FF outline plans to help small firms

Banks bailed out by the taxpayer are duty bound to free up credit for small businesses, Fianna Fáil has claimed.
Party leader Micheál Martin insisted lenders failing to work with firms should be pursued.
As the election campaign entered its penultimate week, Fianna Fáil set out its proposals to boost small firms, promising it would appoint a junior minister for small business.
Mr Martin said: “Fianna Fáil’s position is simple. If the banks are not working for small business, then it is the responsibility and obligation of the political system to make sure that they do.
“The banks need to be under no illusion that given the support that they have received from the taxpayers of this country, that they have a duty to stand with the community, to show good faith and give credit to businesses that are the lifeblood of job creation in our nation.”
Mr Martin said in government Fianna Fáil secured a commitment from the banks to give at least €12bn in credit over 2010 and 2011.
But John McGuinness, the party’s spokesman on small business, said banks are increasing interest rates on firms and said more needs to be done to ensure credit flows.
Fianna Fáil’s key policy planks to boost small business include:
- Abiding by the Budget 2011 plan to extend the three-year corporation tax exemption to start-up companies, and to change it to ensure relief is linked to the amount of employers PRSI paid by the company.

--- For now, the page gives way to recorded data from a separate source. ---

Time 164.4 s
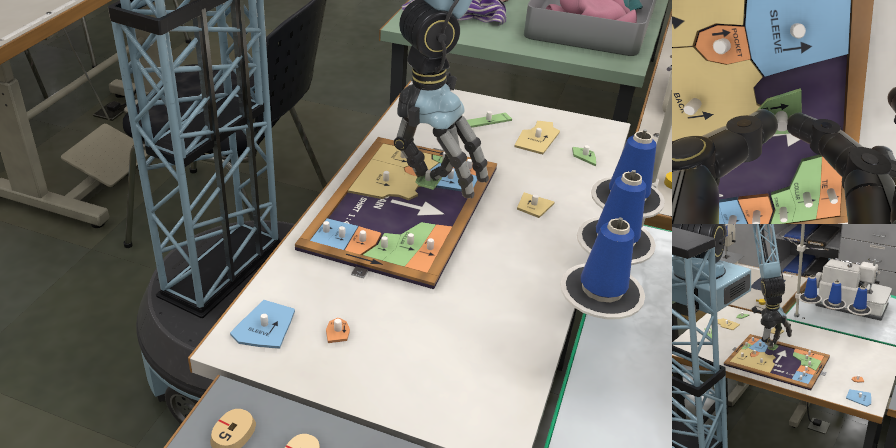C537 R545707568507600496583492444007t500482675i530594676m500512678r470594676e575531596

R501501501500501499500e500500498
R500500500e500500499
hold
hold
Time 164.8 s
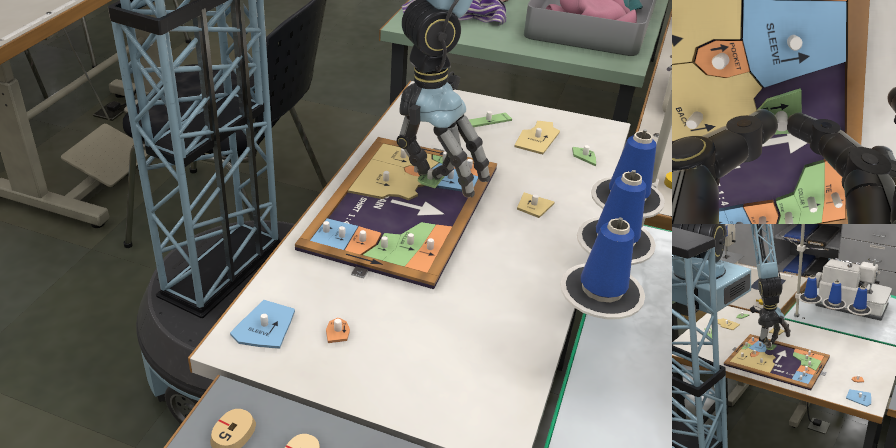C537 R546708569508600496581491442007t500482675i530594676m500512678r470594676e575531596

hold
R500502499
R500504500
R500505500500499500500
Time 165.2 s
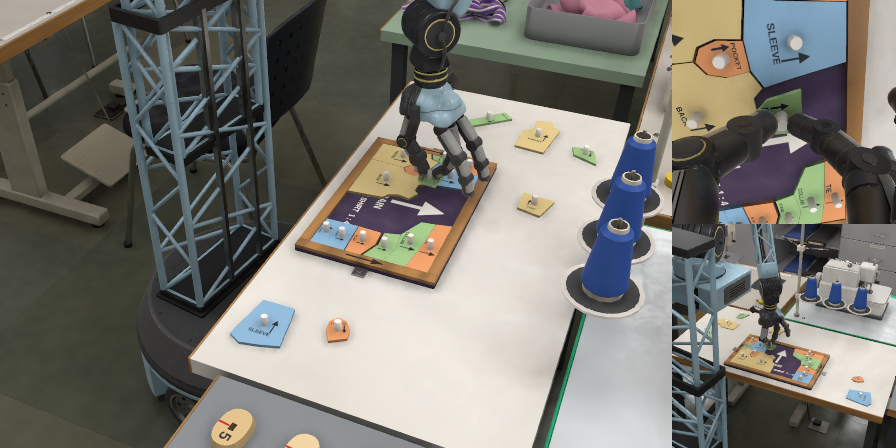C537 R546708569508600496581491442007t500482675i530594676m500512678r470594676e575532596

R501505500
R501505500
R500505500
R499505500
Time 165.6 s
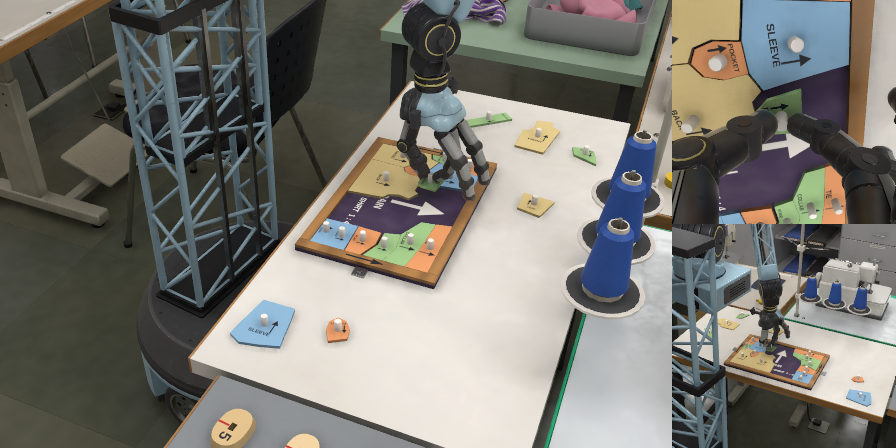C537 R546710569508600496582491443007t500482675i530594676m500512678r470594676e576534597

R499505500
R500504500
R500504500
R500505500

- Appoint a Minister of State for Small Businesses.
- Reducing local authority rates to protect jobs. Rate cuts would be financed by finding savings in councils.
- Transforming the Business Expansion Scheme to the Employment and Investment Incentive, revealed in the Four Year Plan. The limit raised by companies under the programme would be raised from €2m to €10m, and from €1.5m to €2.5m in a year.
- Cut the amount of red tape and paperwork small firms have to deal with.
Mr Martin said Fianna Fáil was the only political party offering concrete plans to boost employment, claiming small businesses supported 700,000 jobs.
Fine Gael branded Mr Martin’s pledge to support small businesses a joke, sayng that more than 3,000 companies had gone bust since 2009.
Enterprise spokesman Richard Bruton said: “Fianna Fáil has destroyed the economy, shut small businesses out of the closed-circle Partnership process, and more than doubled the number of people out of work.
“So it’s ludicrous for Micheal Martin to suddenly decide that small businesses deserve ’a special emphasis’.
“Why didn’t Micheál Martin do more for SMEs when he was minister for enterprise?
“Instead, Ireland’s small businesses have endured 14 years of rising business costs, growing reams of red tape, and a Government which simply wouldn’t listen to their needs.”